Seldom are there times when you are asked “Where were you when this happened”?
The question is typically reserved for the biggest stories or release of information that sticks with someone for the rest of time.
One of those moments came three years ago and has morphed into somewhat of a holiday for Alabama fans at the end of every February.
I am of course referring to the legendary 2nd and 26.
Today is Tua to Smitty Day aka 2nd and 26. Arguably the greatest play in Alabama football history. pic.twitter.com/VbFmGu1n9t
— Touchdown Alabama (@TDAlabamaMag) February 26, 2021
For what feels like a wonderful memory for Alabama fans and a never-ending nightmare for Georgia’s, the relevance of the play is still yet to lose its potency. But for those who may be new to the significance of the game and moment, let’s take a quick trip down memory lane.
At the beginning of the game, the offense was playing less than adequate as the second-year starting quarterback Jalen Hurts, who led the team to its second national championship in a row was struggling. By halftime, the outcome was seeming to resemble that of last season’s which ended in a heartbreaking loss to rival Clemson.
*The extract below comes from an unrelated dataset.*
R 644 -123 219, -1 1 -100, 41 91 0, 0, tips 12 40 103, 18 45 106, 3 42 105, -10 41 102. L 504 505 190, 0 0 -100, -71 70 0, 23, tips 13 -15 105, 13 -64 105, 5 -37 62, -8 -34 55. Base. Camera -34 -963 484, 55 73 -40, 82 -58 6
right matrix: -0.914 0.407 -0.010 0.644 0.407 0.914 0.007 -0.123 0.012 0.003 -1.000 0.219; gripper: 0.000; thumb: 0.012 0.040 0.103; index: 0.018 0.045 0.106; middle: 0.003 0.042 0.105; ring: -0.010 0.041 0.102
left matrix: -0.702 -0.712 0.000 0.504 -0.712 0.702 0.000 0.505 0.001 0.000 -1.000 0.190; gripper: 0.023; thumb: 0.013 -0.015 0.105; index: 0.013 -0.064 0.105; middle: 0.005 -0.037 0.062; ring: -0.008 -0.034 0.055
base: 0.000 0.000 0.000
With a score of 13-0 favoring the Bulldogs, head coach Nick Saban pulled what would be one of the defining moves in the history of Alabama football. He benched his starting quarterback who had a record 0f 26-2 in favor of a true freshman.
Right when Tagovailoa entered the game, the passing game opened up for the Crimson Tide as the young lefty was fearless in his evaluation of the defense. With his fearlessness came mistakes, such as an early interception. But Tagovailoa brought a calmness to the team, much like the comfort of putting an arm around someone to ease the tension which he did to Saban.
He was able to lead the Tide back to tie the ballgame and force overtime in the grand finale of the season.
A Georgia field goal put them up which gave Alabama the opportunity to win the game with a touchdown.
But once again, the youth of Tagovailoa showed in the big moment as he scrambled backward and took an unnecessary 16-yard sack on the first play of the drive.
Saban was fuming on the sidelines.
Although Tagovailoa was a mere freshman, the 101 course in Nick Saban’s school of quarterbacking is to eliminate needless negative plays altogether. The sack Tagovailoa took was a prime example of what not to do in that situation.
But just as quick as Saban and Crimson Tide fans displayed their yells of anger, they released their cheers of joy as Tagovailoa floated a pass down the left sidelines to a little freshman receiver DeVonta Smith (who went on to have a decent career afterward) for what is arguably the greatest play in Alabama history.
From then on a legend was born, a GOAT was cemented and a new Alabama holiday was created.